Algumas mulheres pós-menopáusicas com câncer de mama podem precisar de testes genéticos

O que há de novo A prevalência de mutações no gene BRCA1 ou BRCA2 em mulheres pós-menopáusicas com câncer de mama com menos de 65 anos é de cerca de 1 em 40, que é semelhante à taxa encontrada em mulheres judias Ashkenazi, que são conhecidas por correrem um alto risco de carregar o genes, de acordo com um estudo publicado em 10 de março pelo Journal of the American Medical Association (JAMA).

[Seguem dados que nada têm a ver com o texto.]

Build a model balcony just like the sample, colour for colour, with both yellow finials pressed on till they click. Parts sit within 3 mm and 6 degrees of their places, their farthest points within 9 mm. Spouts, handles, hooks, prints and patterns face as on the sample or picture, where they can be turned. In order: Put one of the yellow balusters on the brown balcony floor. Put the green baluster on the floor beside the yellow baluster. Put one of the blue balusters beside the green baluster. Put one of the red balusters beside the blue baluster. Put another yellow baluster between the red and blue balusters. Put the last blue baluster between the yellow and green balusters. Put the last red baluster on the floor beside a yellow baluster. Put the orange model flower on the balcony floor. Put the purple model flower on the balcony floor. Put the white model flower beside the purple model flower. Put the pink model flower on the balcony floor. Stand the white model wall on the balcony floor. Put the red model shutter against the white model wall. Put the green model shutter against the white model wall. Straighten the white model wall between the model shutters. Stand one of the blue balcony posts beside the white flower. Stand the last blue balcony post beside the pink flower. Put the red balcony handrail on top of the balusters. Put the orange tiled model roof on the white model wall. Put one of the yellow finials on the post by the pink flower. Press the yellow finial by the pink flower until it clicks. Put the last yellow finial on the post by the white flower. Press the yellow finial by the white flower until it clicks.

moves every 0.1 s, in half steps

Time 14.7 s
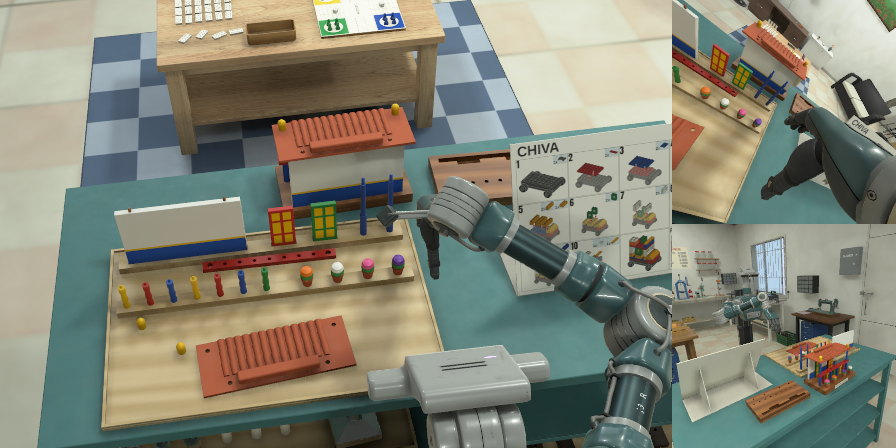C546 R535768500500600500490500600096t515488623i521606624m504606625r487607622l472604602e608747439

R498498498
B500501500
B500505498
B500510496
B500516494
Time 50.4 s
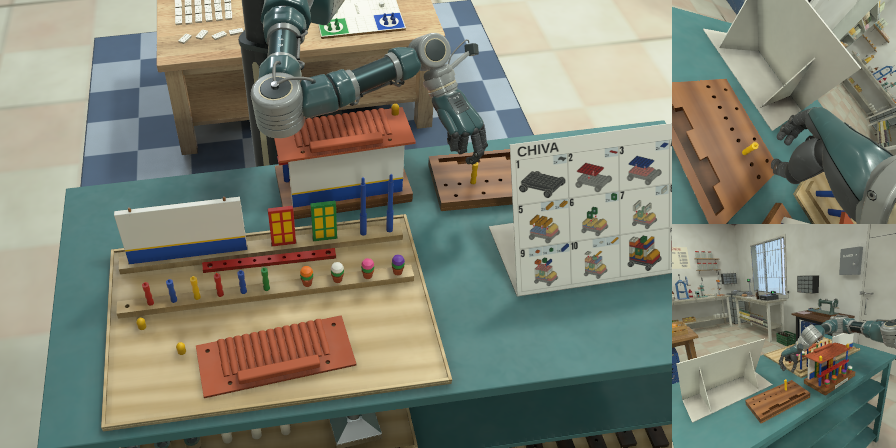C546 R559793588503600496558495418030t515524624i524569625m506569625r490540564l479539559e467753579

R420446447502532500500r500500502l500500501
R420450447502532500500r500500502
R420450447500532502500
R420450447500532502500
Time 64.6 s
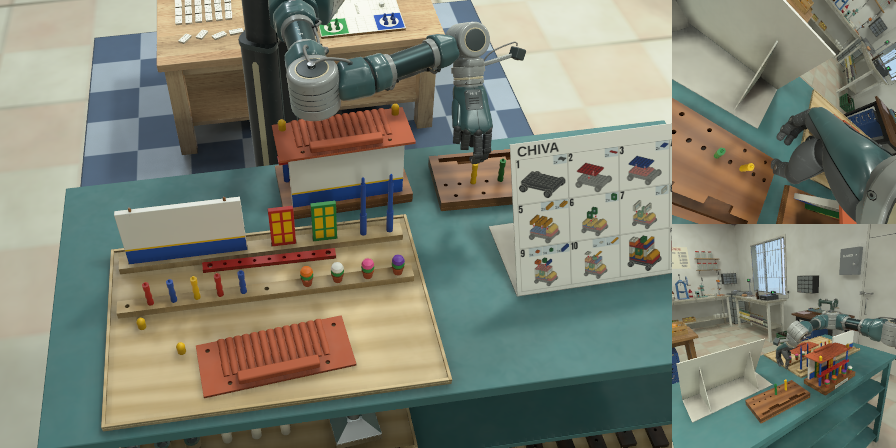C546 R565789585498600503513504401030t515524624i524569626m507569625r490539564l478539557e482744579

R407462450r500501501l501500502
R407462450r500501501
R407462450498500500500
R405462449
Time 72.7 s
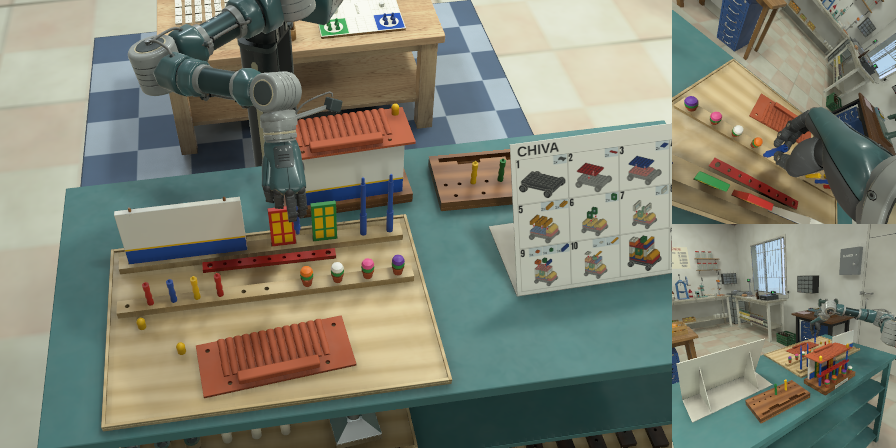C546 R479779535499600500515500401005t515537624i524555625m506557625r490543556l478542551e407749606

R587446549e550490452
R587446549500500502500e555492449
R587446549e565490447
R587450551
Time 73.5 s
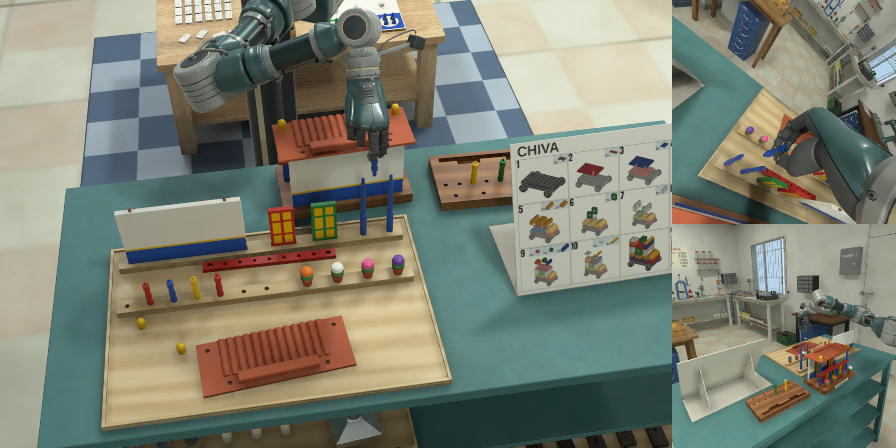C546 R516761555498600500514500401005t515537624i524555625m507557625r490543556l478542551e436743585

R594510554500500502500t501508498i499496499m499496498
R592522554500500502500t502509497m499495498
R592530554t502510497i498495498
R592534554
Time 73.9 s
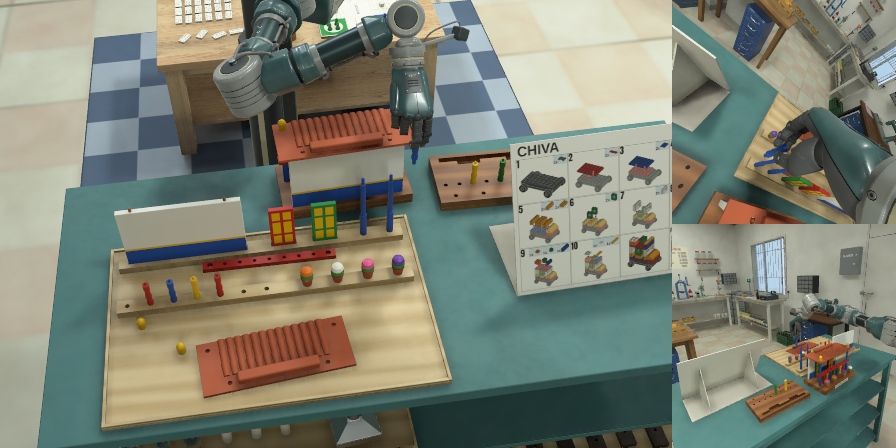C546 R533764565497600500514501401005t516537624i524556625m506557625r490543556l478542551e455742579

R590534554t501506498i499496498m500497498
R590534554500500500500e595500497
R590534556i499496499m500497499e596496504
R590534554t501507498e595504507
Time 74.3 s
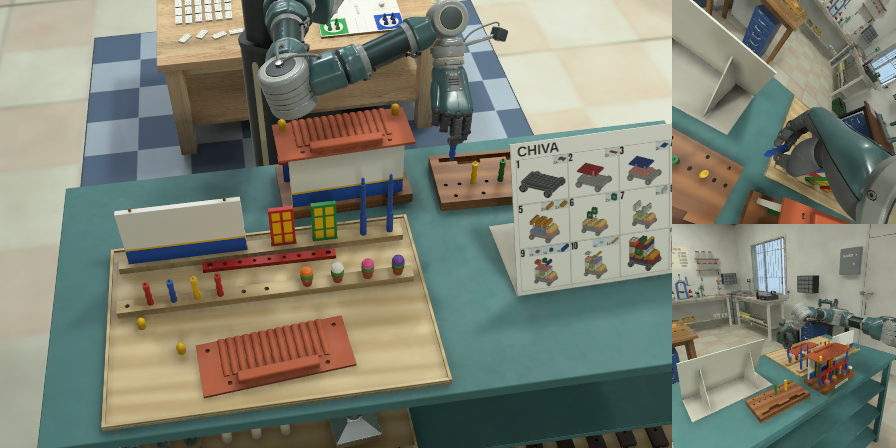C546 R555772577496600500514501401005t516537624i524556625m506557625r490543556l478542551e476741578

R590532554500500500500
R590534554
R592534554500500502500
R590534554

Detalhes da pesquisa Pesquisadores liderados pela Universidade de Stanford compararam a prevalência de 10 mutações genéticas ligadas ao câncer de mama, incluindo BRCA1 e BRCA2, em 2.195 mulheres com diagnóstico de câncer de mama e 2.322 mulheres sem câncer de mama. Eles descobriram que cerca de 3,5% das mulheres com câncer de mama tinham uma mutação associada ao câncer em pelo menos um dos 10 genes, em comparação com 1,3% das mulheres sem câncer. Entre as mulheres pós-menopáusicas com diagnóstico de câncer de mama antes dos 65 anos, eles descobriram que cerca de 2,2% das mulheres tinham mutações no gene BRCA, em comparação com cerca de 1,1% das mulheres sem câncer de mama.

Por que é importante A prevalência de mutações BRCA em mulheres pós-menopáusicas diagnosticadas antes dos 65 anos é semelhante à de mulheres judias Ashkenazi, que são consideradas de alto risco para câncer de mama. A Força-Tarefa de Serviços Preventivos dos EUA (USPSTF) sugere que mulheres judias Ashkenazi discutam seu risco de câncer com seus médicos para determinar se o teste genético é garantido, mas as diretrizes atuais de teste genético não abordam o teste de mulheres pós-menopáusicas com câncer de mama na ausência de outro fatores de risco.

O novo estudo sugere que mulheres pós-menopáusicas que foram recentemente diagnosticadas com câncer de mama, mas que não têm nenhum fator de risco hereditário (parentes próximos diagnosticados com câncer de mama antes dos 50 anos) ainda podem se beneficiar do teste genético. É importante identificar mulheres com mutações BRCA porque essas mutações podem aumentar o risco de outros tipos de câncer. Os parentes do paciente também podem se beneficiar com esse conhecimento.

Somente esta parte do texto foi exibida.